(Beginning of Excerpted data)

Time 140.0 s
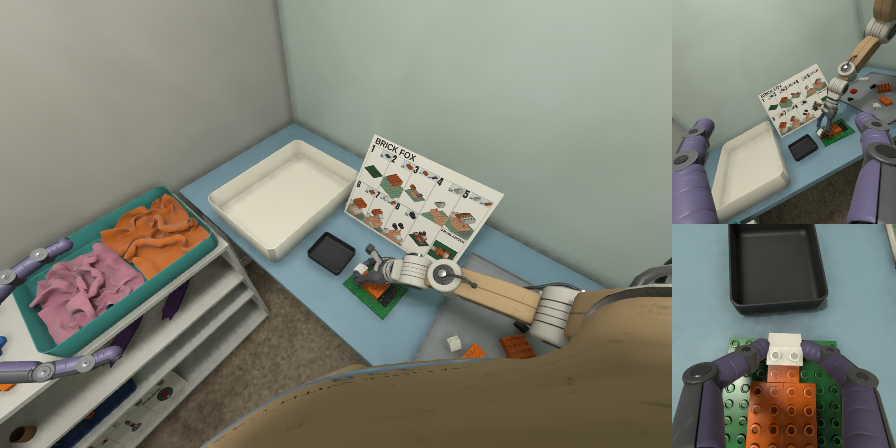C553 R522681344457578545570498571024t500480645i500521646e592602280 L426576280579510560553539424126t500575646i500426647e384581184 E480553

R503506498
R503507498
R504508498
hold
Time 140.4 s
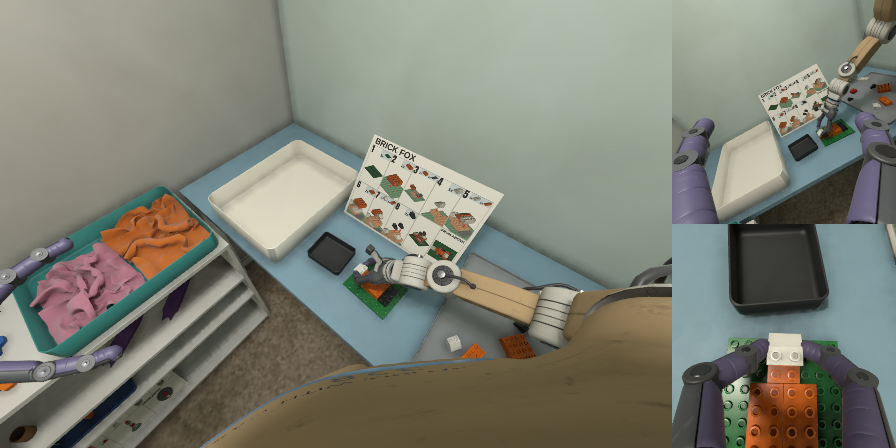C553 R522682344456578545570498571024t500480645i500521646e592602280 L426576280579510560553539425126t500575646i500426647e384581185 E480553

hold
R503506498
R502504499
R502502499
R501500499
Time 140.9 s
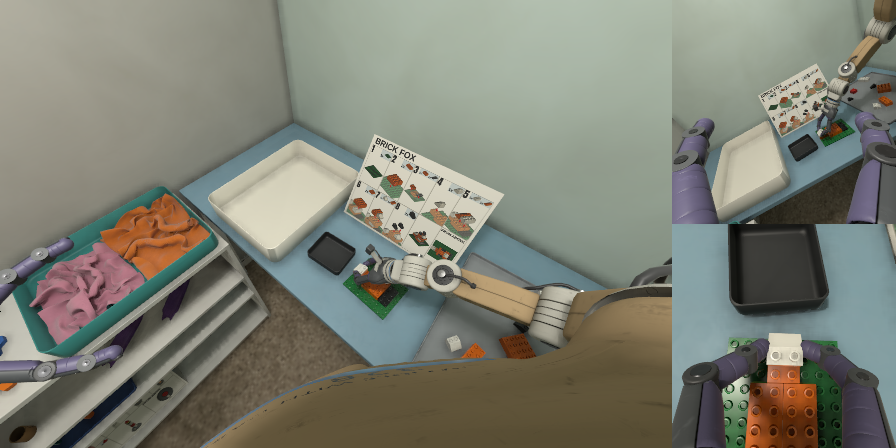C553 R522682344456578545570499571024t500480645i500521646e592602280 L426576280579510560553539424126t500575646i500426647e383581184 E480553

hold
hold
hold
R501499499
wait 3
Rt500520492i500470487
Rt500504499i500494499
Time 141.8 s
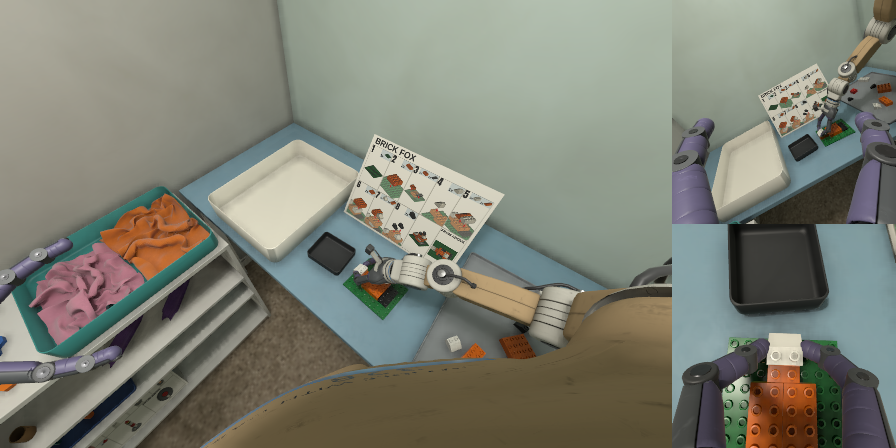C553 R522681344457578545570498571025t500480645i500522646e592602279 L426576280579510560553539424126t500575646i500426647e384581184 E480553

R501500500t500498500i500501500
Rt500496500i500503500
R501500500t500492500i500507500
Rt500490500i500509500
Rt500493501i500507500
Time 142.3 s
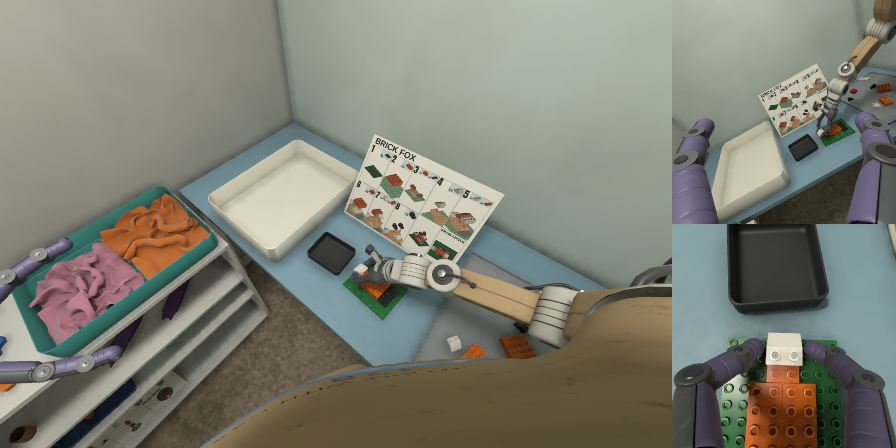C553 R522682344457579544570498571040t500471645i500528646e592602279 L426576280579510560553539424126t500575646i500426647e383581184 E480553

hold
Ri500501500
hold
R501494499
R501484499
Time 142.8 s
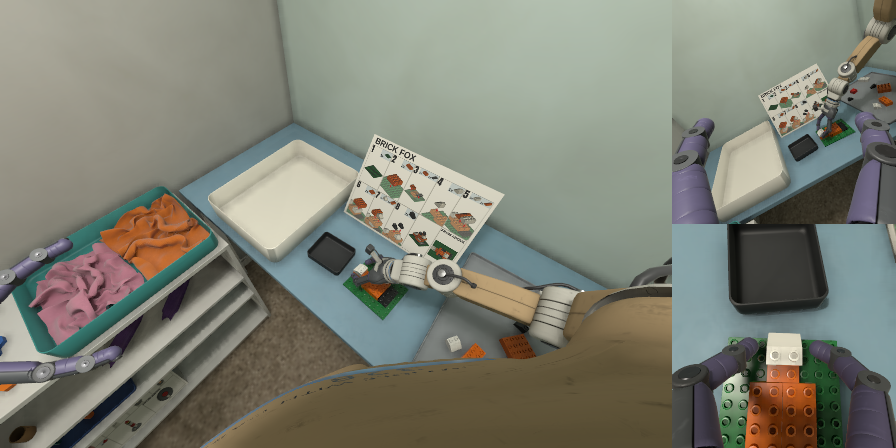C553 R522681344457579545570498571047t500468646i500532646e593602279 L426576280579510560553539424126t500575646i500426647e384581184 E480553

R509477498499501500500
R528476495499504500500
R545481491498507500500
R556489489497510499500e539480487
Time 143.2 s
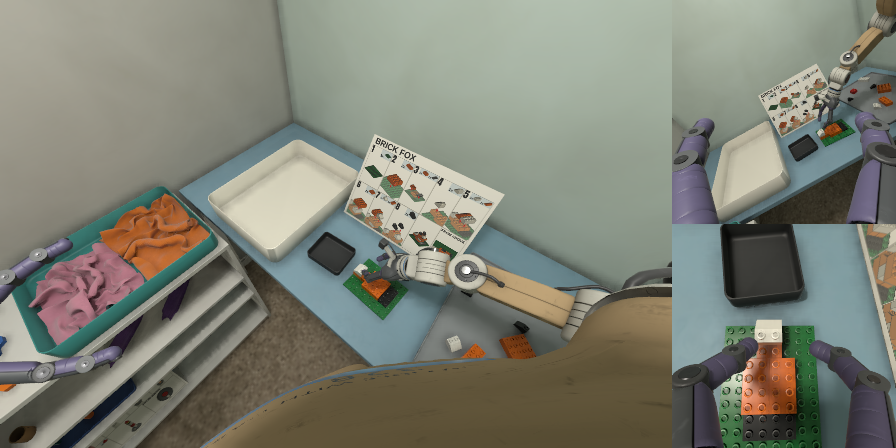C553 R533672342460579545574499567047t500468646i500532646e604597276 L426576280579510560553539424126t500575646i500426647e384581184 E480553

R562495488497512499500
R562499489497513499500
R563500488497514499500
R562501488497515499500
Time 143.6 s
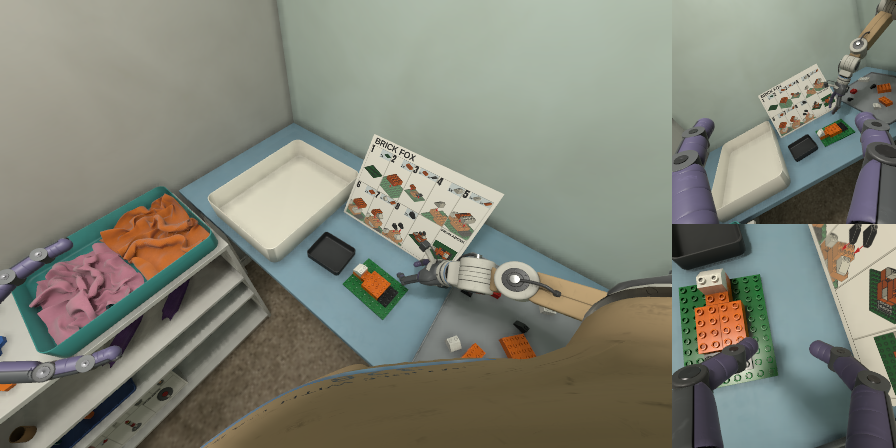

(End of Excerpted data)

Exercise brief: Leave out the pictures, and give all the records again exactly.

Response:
Time 140.0 s
C553 R522681344457578545570498571024t500480645i500521646e592602280 L426576280579510560553539424126t500575646i500426647e384581184 E480553

R503506498
R503507498
R504508498
hold
Time 140.4 s
C553 R522682344456578545570498571024t500480645i500521646e592602280 L426576280579510560553539425126t500575646i500426647e384581185 E480553

hold
R503506498
R502504499
R502502499
R501500499
Time 140.9 s
C553 R522682344456578545570499571024t500480645i500521646e592602280 L426576280579510560553539424126t500575646i500426647e383581184 E480553

hold
hold
hold
R501499499
wait 3
Rt500520492i500470487
Rt500504499i500494499
Time 141.8 s
C553 R522681344457578545570498571025t500480645i500522646e592602279 L426576280579510560553539424126t500575646i500426647e384581184 E480553

R501500500t500498500i500501500
Rt500496500i500503500
R501500500t500492500i500507500
Rt500490500i500509500
Rt500493501i500507500
Time 142.3 s
C553 R522682344457579544570498571040t500471645i500528646e592602279 L426576280579510560553539424126t500575646i500426647e383581184 E480553

hold
Ri500501500
hold
R501494499
R501484499
Time 142.8 s
C553 R522681344457579545570498571047t500468646i500532646e593602279 L426576280579510560553539424126t500575646i500426647e384581184 E480553

R509477498499501500500
R528476495499504500500
R545481491498507500500
R556489489497510499500e539480487
Time 143.2 s
C553 R533672342460579545574499567047t500468646i500532646e604597276 L426576280579510560553539424126t500575646i500426647e384581184 E480553

R562495488497512499500
R562499489497513499500
R563500488497514499500
R562501488497515499500
Time 143.6 s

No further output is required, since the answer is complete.